TMG provides services in realms such as technology, claims, actuarial and data science, though Houston emphasizes GuideOne has not been obliged to take on investment services from Bain Capital.

Houston acknowledges that his discussions with prospective mutual beneficiaries of TMG’s permanent capital do not focus on private financiers being TMG’s founders – but nor does he “shy away from it, and part of the beauty [of the arrangement] is, our members have an arrangement with TMG, not with Bain. TMG answers to Bain, our members don’t answer to Bain.”

“That allows us to marry up the members’ long-term orientation with what we’re trying to do, which is to give them the tools they need to pursue that orientation and our relationship with our mutual members doesn’t change. If we became owned by a different entity tomorrow, our relationship with GuideOne would be exactly the same as it is today.

“The capital provided by TMG is structured as permanent equity. Once it’s contributed it cannot be pulled back by TMG or investors – that’s very key. That permanence is what allows regulators to recognise it as equity capital supporting the insurer,” says Houston.

Nor is the arrangement akin to insurance consultancies charging lucrative fees for short-term engagements, Houston says.

“We’re providing operational scale and expertise, and technology help”

“We’re providing operational scale and expertise, and technology help – it’s not just a capital investment [and] because of that arrangement we can provide more favourable terms on the capital piece than if we were just making a financial investment.”

Houston hones in on technology updates as a particularly costly expense for insurers that TMG can help manage.

“Core policy administration system upgrades are very complex and very expensive, and typically take a long time. There’s a tremendous amount of risk in the level of investment going into them, and it’s a challenge for mutual companies that some have struggled with.”

 

GROWING PE INTEREST IN INSURANCE

Bain Capital is just one of the many private equity firms taking an interest in the insurance industry, but its approach with TMG is different to the conventional PE playbook.

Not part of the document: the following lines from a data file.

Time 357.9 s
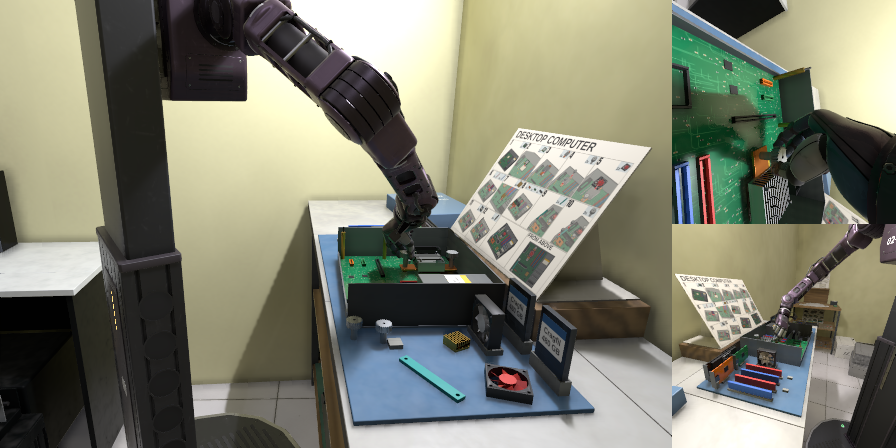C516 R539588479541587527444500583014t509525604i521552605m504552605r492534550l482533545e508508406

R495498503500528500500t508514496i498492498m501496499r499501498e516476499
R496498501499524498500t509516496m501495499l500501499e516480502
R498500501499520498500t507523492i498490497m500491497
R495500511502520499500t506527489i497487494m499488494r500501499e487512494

When Bain Capital launched the $1.15bn inaugural PE fund for Bain Capital Insurance in 2023, exceeding a target of $750m, in-house commitments came to about $150m, “continuing the firm’s heritage of being the largest investor collectively across its funds.”

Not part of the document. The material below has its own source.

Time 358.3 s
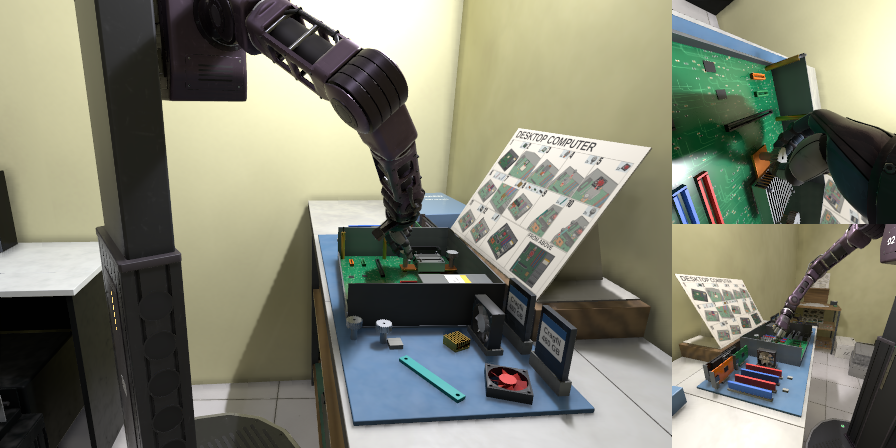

Bain vowed to “launch and build new insurance platforms,” find investees in “corporate transformations such as management partnerships, carve-outs, and turnarounds...inflection or event-driven investments driven by supply/demand imbalances, evolving business models, and shifting industry trends.”

So far, Houston says, PE interest in insurance more generally has “largely been in broker roll-ups, life and annuity asset-plays [in] gathering assets and trying to manage those assets”. He describes TMG’s model as “the polar opposite of that. We don’t even touch the assets. If a mutual wants access to a relationship with Bain, that’s fine – but we’re not going to necessitate that."

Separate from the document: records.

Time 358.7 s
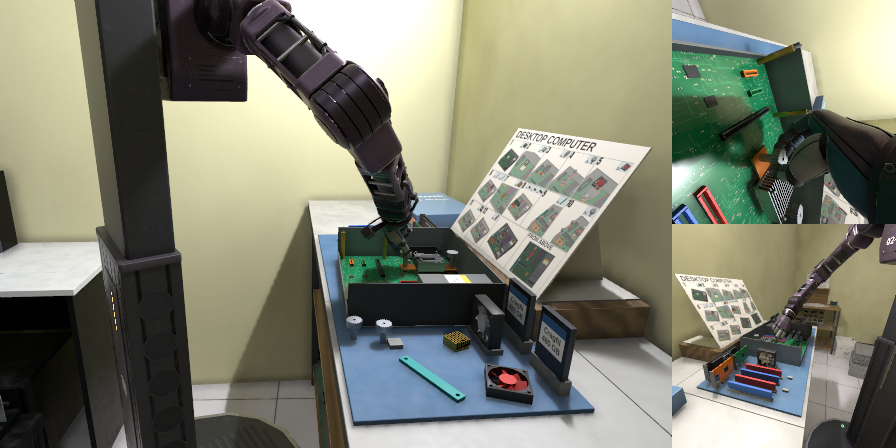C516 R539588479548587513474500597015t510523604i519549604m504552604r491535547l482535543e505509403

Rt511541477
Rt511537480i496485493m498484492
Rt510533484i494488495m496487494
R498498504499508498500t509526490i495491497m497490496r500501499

“In the mutual landscape you need professionals who understand what the mutual landscape is, what makes it tick, who is very deep in the insurance space and the mutual space.”

 

SWEET SPOT

Houston does not foresee TMG setting out to win the Liberty Mutuals or State Farm Mutuals of this world as clients, given these huge firms have access to plentiful capital when they require it.

Rather, TMG’s focus is on smaller mutuals that it can bring capital and operational scale to. These companies have probably sub-$1bn of surplus or premiums, a strong brand and history, and “multi-generational relationships with their own agents, who have multi-generation relationships with their insureds.”

While TMG may venture to clients outside the US sometime in the future, Houston describes TMG’s national backyard of mutuals as “very vast.”